To check the accuracy of the model, we have predicted the sunspot-number values for the period December 1995 – December 2005 (Solar Cycle 23) and compared them with the observed sunspot values, as by Coban, Raheem, and Cavus (2021). One can see that the predicted values are significantly different from the observed values at the beginning of the cycle, and then their ratio ranges between 1.2 and 0.8. We also found that the predicted value for the maximum of Solar Cycle 23 using SILSO data is 4% larger than the observed value, which occurred 11 months later than the predicted one. In the case of using AAVSO data, the predicted value is 8% lower than the observed one, with a difference of 15 months between the predicted and observed dates for the maximum.

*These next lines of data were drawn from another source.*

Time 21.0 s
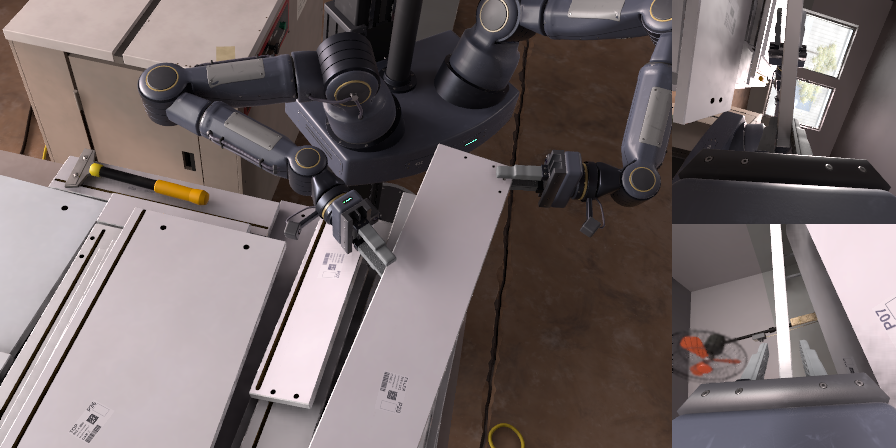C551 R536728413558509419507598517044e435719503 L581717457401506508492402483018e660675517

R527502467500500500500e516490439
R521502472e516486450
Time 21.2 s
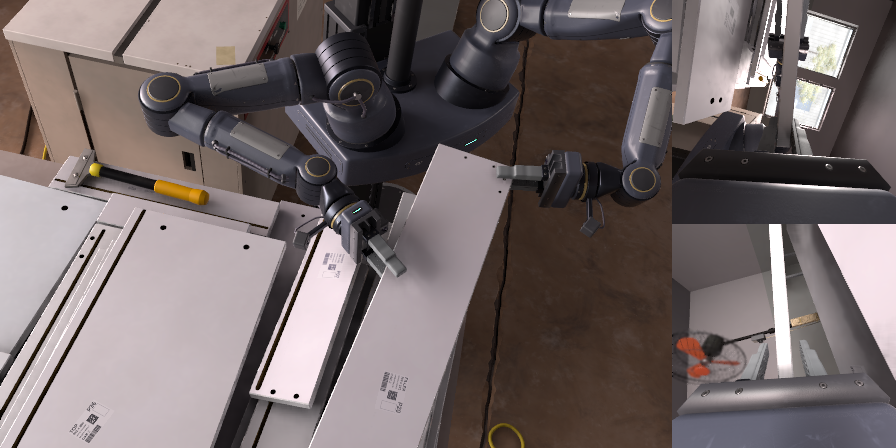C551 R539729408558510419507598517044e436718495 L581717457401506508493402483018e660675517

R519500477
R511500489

Regarding the analysis of the prediction for the current Solar Cycle 25, one can see that the LSTM model, based on daily sunspot-number observations, does not reproduce well the behavior of the observed values available for Solar Cycle 25. Also, there was no minor peak of solar activity in February 2022 such as predicted by Coban, Raheem, and Cavus (2021). Finally, the average between the maximum amplitude of Solar Cycle 24 and that predicted applying the methodology by Coban, Raheem, and Cavus (2021) for Solar Cycle 25 is 118.6 ± 3.0 using AAVSO calibrated data and 105.2 ± 15.8 using SILSO data. We note that the maximum amplitude average of Solar Cycle 5 and 6 (Dalton Minimum) is 81.6 ± 0.6. This means that the solar activity in the modern Solar Cycles 24 and 25 would be around 30 – 45% larger than that occurred during the Dalton Minimum. We also note that the observed 13-month smoothed monthly sunspot number at this point of Solar Cycle 25 (December 2022) is 77.3, whereas it was 30.8 and 19.1 in the case of Solar Cycles 5 and 6, respectively. Therefore, we conclude that a new Dalton-type minimum is unlikely to be composed by Solar Cycles 24 and 25. We think that it is more plausible, analyzing many other predictions indicated above, that the set of the two Cycles 24 – 25 forms another secular minimum of the Gleissberg cycle, similar, for example, to that around the beginning of the 20th century.